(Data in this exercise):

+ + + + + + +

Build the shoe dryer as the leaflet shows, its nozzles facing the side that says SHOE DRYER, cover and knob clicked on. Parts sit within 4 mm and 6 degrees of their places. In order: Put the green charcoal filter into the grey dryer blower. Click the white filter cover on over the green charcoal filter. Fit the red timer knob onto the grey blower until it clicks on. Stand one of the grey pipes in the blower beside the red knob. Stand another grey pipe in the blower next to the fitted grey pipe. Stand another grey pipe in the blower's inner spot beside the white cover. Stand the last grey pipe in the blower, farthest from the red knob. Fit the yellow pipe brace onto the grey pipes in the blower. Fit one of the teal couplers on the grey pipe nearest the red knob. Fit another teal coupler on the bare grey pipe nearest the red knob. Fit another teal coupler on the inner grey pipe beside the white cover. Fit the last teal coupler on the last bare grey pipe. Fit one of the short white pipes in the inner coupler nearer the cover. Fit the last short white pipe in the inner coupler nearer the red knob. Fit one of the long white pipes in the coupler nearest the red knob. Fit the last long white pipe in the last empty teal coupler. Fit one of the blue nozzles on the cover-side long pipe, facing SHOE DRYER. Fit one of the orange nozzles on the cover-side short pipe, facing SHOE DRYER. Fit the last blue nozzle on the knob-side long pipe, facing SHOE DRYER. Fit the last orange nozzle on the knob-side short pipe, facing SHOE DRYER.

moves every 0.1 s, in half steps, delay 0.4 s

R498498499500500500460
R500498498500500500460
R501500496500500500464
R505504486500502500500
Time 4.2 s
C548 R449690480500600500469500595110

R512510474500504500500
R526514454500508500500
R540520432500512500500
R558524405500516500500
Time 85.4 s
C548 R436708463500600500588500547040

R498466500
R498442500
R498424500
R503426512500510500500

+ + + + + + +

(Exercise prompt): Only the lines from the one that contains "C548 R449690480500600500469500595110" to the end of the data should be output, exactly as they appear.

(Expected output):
C548 R449690480500600500469500595110

R512510474500504500500
R526514454500508500500
R540520432500512500500
R558524405500516500500
Time 85.4 s
C548 R436708463500600500588500547040

R498466500
R498442500
R498424500
R503426512500510500500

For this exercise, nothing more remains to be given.